Das pessoas que têm um lugar que lhes acompanha durante a vida. Que elas, ao crescer e ter filhos, possam trazê-los um dia e dizer: olha, que lindo, desde a tua idade eu aqui vinha…

Eu já não tive. Lugares, só de ouvir contar. A Castelabatte de minha avó, pra onde breve irei, sabendo que não é mais a da minha avó, a Atibaia do meu pai, até o rio Tietê da minha mãe, quando limpo e palco de regatas, vejam só!

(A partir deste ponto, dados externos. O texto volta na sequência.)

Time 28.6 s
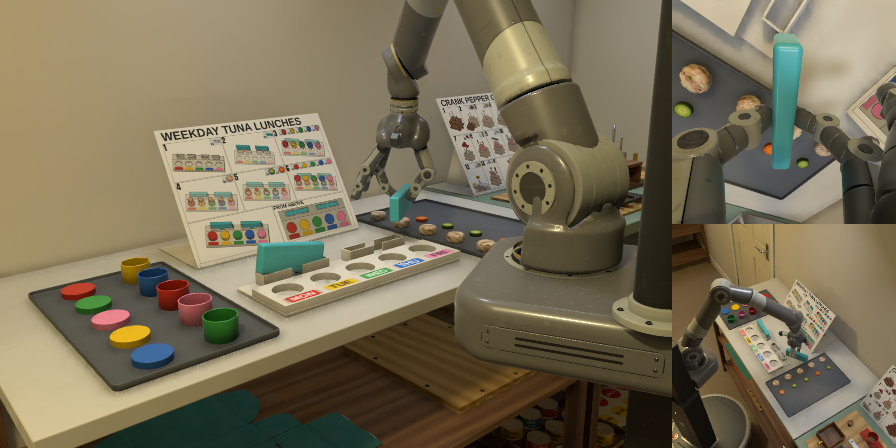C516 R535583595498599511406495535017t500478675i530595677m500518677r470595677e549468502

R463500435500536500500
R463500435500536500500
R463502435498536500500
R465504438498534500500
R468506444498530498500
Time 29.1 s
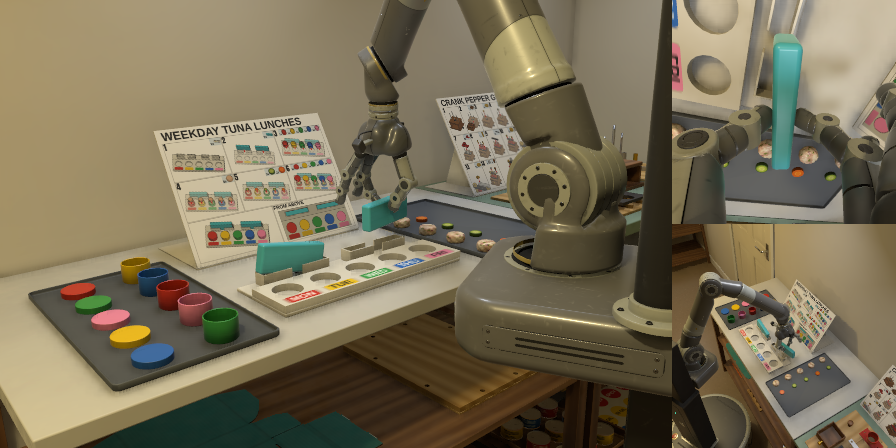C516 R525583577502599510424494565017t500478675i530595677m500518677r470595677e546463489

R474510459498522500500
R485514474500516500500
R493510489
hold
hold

Eu admirei o rio Pinheiros, quando, aos domingos, a família ia em peso, depois do almoço e de serem expulsos da cozinha por minha mãe, pra caminhar. Já devia ser sujo, mas não há comparação. E, sobretudo, não havia Marginais. Apenas um rio, com uma trilha de terra, nas duas margens. 

Meus filhos não acreditam. Nem que ele foi só um rio que corria, nem que eu o conheci assim. Às vezes, nem eu mesma acredito.

Mas queria ter um lugar pra deixar de herança.  Um recanto pra pensar, pra descansar.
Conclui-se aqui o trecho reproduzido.